Column (2) reports the results after I instrument for 𝐿𝑜𝑐𝑎𝑡𝑖𝑜𝑛𝐴𝑃𝐼𝑖𝑗𝑡−1 with air pollution
from distant sources. The coefficient estimates for 𝐿𝑜𝑐𝑎𝑡𝑖𝑜𝑛𝐴𝑃𝐼𝑖𝑗𝑡−1 is more negative,
suggesting that an upward bias does exist if I do not instrument for 𝐿𝑜𝑐𝑎𝑡𝑖𝑜𝑛𝐴𝑃𝐼𝑖𝑗𝑡−1. None of
the coefficient estimates for the other regressors is statistically significant. Thus, people were
less likely to choose a city with more air pollution, but I cannot conclude whether or not people
were more responsive to air pollution in a city if they were at that city the year before or if they
had been to that city before.
If air pollution did not cause out-migration but “only” determined destination once an
individual had already decided to migrate, I should only observe an effect (𝛼 < 0) in the
conditional logit, and I should not observe a positive effect in the out-migration equation. In fact,
my results do suggest a negative effect (𝛼 < 0) in the conditional logit and a positive effect on
out-migration. I take these results as evidence that air pollution did cause out-migration.
V. Robustness
21
A. Comparison Between Interpolated Values and True Values
In this section, I present an additional piece of evidence that supports the interpolation
method I adopt, in addition to Table III. In particular, I test the reliability of the interpolation by
comparing the interpolated values and the true values of the average API for 10 randomly
selected cities monitored by the MEP in 2013, the last year in the analysis of location choice.
Since there were 68 monitored cities in 2013, the interpolation is performed using the average
API of the other 58 monitored cities.
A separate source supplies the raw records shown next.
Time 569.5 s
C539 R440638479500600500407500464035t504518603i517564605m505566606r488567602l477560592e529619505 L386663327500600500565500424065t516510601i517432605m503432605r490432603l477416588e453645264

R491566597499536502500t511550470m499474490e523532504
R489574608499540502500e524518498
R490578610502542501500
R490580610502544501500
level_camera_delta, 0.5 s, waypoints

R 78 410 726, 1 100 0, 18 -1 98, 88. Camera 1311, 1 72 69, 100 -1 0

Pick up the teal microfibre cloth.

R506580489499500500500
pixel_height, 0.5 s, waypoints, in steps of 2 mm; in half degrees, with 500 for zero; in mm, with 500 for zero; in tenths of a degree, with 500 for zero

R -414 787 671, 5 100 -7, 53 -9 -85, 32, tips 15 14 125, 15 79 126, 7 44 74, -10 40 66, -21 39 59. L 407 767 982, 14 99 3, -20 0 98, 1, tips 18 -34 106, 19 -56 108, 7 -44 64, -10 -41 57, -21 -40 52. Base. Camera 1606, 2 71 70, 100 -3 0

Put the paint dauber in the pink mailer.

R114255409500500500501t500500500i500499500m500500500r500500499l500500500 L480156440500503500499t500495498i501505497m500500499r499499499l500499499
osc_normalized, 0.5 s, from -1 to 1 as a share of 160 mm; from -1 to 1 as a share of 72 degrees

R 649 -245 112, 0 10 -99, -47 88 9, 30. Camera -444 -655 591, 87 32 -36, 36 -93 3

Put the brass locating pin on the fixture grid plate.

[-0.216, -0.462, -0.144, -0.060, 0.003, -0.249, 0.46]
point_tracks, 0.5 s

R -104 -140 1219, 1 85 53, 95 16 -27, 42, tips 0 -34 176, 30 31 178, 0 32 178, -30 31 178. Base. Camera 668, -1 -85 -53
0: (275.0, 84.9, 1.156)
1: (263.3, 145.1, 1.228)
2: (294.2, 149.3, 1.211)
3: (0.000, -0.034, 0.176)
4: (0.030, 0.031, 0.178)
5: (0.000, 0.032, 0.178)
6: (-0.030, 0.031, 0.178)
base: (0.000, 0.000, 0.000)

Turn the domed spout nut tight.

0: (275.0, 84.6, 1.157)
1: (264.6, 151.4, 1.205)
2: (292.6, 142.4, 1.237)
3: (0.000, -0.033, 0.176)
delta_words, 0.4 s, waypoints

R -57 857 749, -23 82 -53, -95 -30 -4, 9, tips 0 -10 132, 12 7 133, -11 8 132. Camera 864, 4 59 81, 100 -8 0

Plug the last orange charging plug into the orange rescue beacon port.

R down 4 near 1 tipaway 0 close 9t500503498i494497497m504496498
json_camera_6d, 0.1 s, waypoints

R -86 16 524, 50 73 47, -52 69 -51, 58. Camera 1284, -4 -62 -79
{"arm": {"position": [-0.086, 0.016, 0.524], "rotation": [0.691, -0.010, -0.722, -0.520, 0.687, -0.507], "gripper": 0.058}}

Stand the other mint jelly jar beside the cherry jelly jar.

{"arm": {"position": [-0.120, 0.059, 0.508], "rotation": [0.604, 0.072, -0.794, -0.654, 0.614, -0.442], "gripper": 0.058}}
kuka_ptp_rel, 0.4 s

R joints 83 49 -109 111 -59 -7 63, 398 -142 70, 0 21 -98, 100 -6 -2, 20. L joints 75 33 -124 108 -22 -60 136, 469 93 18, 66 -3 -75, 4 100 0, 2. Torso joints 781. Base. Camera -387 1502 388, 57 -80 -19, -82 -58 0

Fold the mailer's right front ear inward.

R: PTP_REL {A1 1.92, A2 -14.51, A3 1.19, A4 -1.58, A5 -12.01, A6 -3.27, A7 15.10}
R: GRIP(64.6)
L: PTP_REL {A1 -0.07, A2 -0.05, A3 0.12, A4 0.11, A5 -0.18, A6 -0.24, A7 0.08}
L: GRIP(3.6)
Table VIII shows the 10 cities, their location, and the
interpolated values and the true values of the average API. The interpolated values are
reasonably close to the true values, with a correlation of 0.8861. Furthermore, since 190 cities
were monitored for the AQI in 2014, the interpolation on these cities for the analysis of out-
migration should be even more reliable.
B. Other Exclusion Distances and Pollutants
In Table IX, I present the main out-migration results for varying exclusion distances that
I use to calculate the instrument and with different pollutants as the regressors of interest. As
mentioned above, the exclusion distance is the distance beyond which an emitter city is not
counted toward the air pollution from distant sources of a receiver city. For all columns, I
employ having a migrant in the household as the dependent variable and include household and
year fixed effects. The main coefficient estimates of all specifications are positive and
statistically significant. The magnitude of the coefficient estimates is generally increasing in the
exclusion distance, consistent with the fact that larger exclusion distances imply that the
instrument is less correlated with local economic activities. At the same time, larger exclusion
22
distances do not translate into less correlation between the instrument and the pollutant
concentration, as shown in the first stage and its F-statistics. This further lends credibility to my
choice of 120km as the exclusion distance.
VI. Conclusion
In this paper, I have studied whether people in China moved from more polluted cities to
less polluted cities. By using the API and the AQI data published by the MEP and the 2014 and
2016 CLDS sample, I have offered different strategies to study the effect of air pollution in the
origin and the destination: by estimating a fixed-effect model and by estimating a model of
location choice. In both models, I have implemented IV strategies to address the potential
concern that air pollution is endogenous to local economic activities.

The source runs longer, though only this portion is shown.